第260回 涌井貞美『図解・ベイズ統計「超」入門』

涌井貞美『図解・ベイズ統計「超」入門』

皆様、こんにちは。本日は、涌井貞美『図解・ベイズ統計「超」入門』(SBクリエイティブ)をご紹介したいと思います。

内容紹介

人気を集めているベイズの理論ですが、現在の日本において、学習する環境は整備されていません。

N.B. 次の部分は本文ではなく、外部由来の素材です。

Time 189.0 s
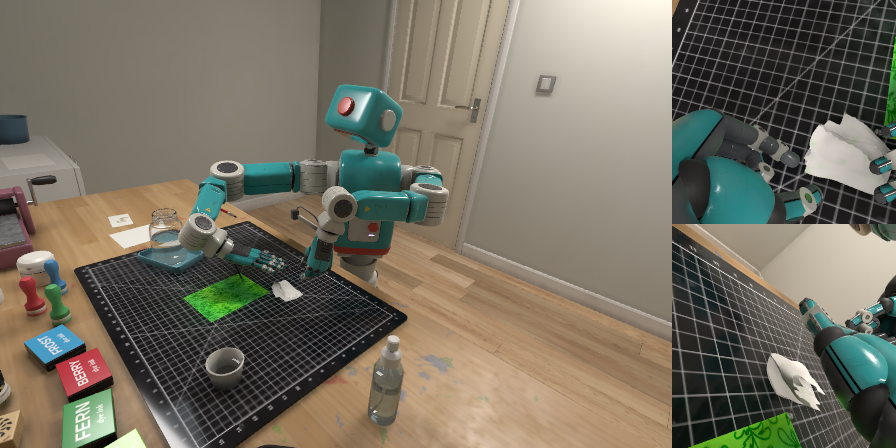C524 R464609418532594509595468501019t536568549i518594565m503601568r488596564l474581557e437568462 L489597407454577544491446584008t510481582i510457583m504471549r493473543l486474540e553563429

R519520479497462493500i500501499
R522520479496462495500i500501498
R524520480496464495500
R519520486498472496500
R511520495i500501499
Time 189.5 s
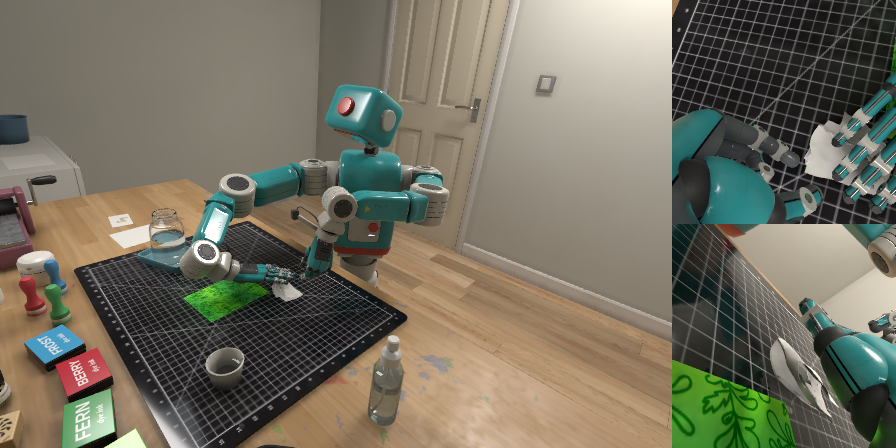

多くのベイズの理論の解説には数式が多用され、難しい用語が並んでいます。

初めてベイズの理論を勉強しようと思っても、途方に暮れてしまうのです。

涌井貞美『図解・ベイズ統計「超」入門』

最近、「ベイズ統計学」とか「ベイズの定理」という言葉をよく聞くようになったと思いませんか?(当ブログの読者の方ならきっとそう思うはずです。)

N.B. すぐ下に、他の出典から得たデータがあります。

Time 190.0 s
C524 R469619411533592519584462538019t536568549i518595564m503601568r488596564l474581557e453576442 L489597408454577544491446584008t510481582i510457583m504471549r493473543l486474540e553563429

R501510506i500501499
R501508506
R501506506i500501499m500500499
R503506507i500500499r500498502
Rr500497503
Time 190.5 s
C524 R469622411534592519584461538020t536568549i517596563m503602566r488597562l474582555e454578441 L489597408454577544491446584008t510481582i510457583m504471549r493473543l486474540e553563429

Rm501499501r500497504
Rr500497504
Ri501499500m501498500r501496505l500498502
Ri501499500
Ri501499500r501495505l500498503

書店に足を運ぶと、「ベイズ統計」を取り扱った書籍を見るようになりましたし、ビジネス関連の雑誌でも「ベイズ統計」がよく取り扱われている印象です。

「ベイズ統計学」とは何なのか?言うまでもなく、統計学や確率論における考え方のことです。

つい数年前、ビジネスパーソンの間で統計学がかなりのブームになりました。それも相まってか、今、「ベイズ統計学」が、同じくビジネスパーソンの間で、注目を集めているように見えます。

「ベイズ統計学」とネットで検索してみると、だいたい次のような説明が出てきます。

  • 「事前確率に主観確率をセットできるのがベイズ理論」
  • 「母数が確率分布になることがベイズ理論の特徴」
  • 「人間の思考に近い理論」

正直、こう言われても全く理解できませんよね?

そこで本書の出番です!本書では、昨今話題の「ベイズ統計学」をイラスト付き、会話形式でかなりわかりやすく説明してくれています。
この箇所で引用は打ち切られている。